Skip to main content.
home | support | download

Back to List Archive

Re: XML

From: Roy Tennant <roy.tennant(at)not-real.ucop.edu>
Date: Fri Nov 17 2000 - 16:48:10 GMT
Jose,
Thanks, but I'm not sure I completely understand. By "document" do 
you mean a particular file segment, say between a beginning and 
ending XML tag? If so, then I think I get how that could solve my 
problem. For any given SWISH-E hit, there would be noted the 
beginning and length of the file segment desired, which could then be 
extracted from the file in question and displayed. If that's true, 
then that's exactly the kind of function I want, and having it 
written in C would make it fast enough to make SWISH-E my software of 
choice for indexing my XML file store.

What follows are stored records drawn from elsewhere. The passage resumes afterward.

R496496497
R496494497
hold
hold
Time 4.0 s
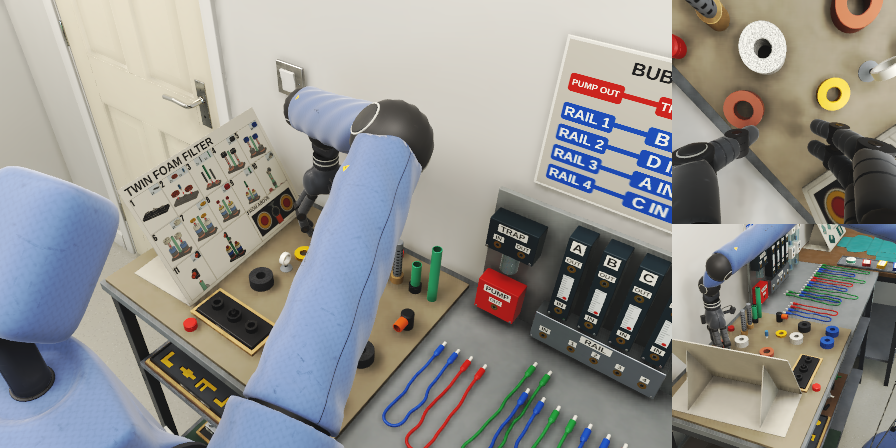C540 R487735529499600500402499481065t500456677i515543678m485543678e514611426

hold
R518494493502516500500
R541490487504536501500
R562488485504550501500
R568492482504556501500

It would also place SWISH-E at 
the head of the pack in terms of indexing a rich set of content, from 
PDFs (with file filters) to XML. Any chance of this happening with a 
near-term release? (he asks, knowing full well that no one is getting 
paid to do this...). Thanks,
Roy

>Hi Roy,
>
>On 16 Nov 2000, at 12:42, Roy Tennant wrote:
>
>>  To me, the problem with SWISH-E and XML is not the searching, but the
>>  results. What you would get back is that a given file matches your
>>  search, *not* each XML segment that matches and the URL of the file
>>  from which it was extracted (which is more like what I want). So
>>  that's why I'm looking at other things to search XML content (like
>>  sgrep) rather than use SWISH-E. To make SWISH-E really work the way I
>>  want it to, there would need to be a module that could extract
>>  relevant segments from files that match. Roy
>>
>>
>
>Well, this problem can be solved using a workaround. I introduced
>in 2.1.x a new value in the result list, only visible by the extended
>info output (option -x): The offset of the document inside the file (one
>file can contain several documents). Now this value is always 0 and
>the size is the total length of the file. But in a future this values can
>be different to delimite a document inside the file (offset + length).
>
>So, reading only the bytes starting at the offset upto the length from
>the file, will give you just the document you need. Unfortunately, this
>cannot be applied to filtered documents (Rainer's Filter option).
>
>cu
>Jose
Received on Fri Nov 17 16:49:49 2000